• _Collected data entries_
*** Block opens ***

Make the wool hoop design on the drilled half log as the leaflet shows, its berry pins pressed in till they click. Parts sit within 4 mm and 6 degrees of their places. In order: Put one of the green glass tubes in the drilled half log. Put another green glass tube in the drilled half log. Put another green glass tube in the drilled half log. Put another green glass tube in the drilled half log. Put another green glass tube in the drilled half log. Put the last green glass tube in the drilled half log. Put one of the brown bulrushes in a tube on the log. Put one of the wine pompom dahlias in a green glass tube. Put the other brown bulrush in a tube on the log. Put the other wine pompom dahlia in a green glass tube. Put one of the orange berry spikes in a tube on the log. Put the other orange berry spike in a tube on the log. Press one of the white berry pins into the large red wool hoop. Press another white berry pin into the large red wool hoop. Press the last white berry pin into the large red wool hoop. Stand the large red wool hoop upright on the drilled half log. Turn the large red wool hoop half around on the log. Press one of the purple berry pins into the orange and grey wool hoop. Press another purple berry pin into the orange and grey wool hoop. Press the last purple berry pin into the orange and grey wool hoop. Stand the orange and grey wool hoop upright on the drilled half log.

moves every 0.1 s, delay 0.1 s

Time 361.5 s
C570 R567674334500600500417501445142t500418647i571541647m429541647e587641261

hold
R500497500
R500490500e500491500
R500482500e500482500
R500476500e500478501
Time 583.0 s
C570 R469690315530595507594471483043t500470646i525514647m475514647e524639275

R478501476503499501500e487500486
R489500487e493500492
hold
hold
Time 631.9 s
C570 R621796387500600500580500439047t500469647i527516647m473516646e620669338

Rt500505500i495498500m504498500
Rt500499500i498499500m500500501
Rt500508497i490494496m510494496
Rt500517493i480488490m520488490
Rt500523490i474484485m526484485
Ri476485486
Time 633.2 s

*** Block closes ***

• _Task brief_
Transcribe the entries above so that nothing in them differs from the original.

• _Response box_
Make the wool hoop design on the drilled half log as the leaflet shows, its berry pins pressed in till they click. Parts sit within 4 mm and 6 degrees of their places. In order: Put one of the green glass tubes in the drilled half log. Put another green glass tube in the drilled half log. Put another green glass tube in the drilled half log. Put another green glass tube in the drilled half log. Put another green glass tube in the drilled half log. Put the last green glass tube in the drilled half log. Put one of the brown bulrushes in a tube on the log. Put one of the wine pompom dahlias in a green glass tube. Put the other brown bulrush in a tube on the log. Put the other wine pompom dahlia in a green glass tube. Put one of the orange berry spikes in a tube on the log. Put the other orange berry spike in a tube on the log. Press one of the white berry pins into the large red wool hoop. Press another white berry pin into the large red wool hoop. Press the last white berry pin into the large red wool hoop. Stand the large red wool hoop upright on the drilled half log. Turn the large red wool hoop half around on the log. Press one of the purple berry pins into the orange and grey wool hoop. Press another purple berry pin into the orange and grey wool hoop. Press the last purple berry pin into the orange and grey wool hoop. Stand the orange and grey wool hoop upright on the drilled half log.

moves every 0.1 s, delay 0.1 s

Time 361.5 s
C570 R567674334500600500417501445142t500418647i571541647m429541647e587641261

hold
R500497500
R500490500e500491500
R500482500e500482500
R500476500e500478501
Time 583.0 s
C570 R469690315530595507594471483043t500470646i525514647m475514647e524639275

R478501476503499501500e487500486
R489500487e493500492
hold
hold
Time 631.9 s
C570 R621796387500600500580500439047t500469647i527516647m473516646e620669338

Rt500505500i495498500m504498500
Rt500499500i498499500m500500501
Rt500508497i490494496m510494496
Rt500517493i480488490m520488490
Rt500523490i474484485m526484485
Ri476485486
Time 633.2 s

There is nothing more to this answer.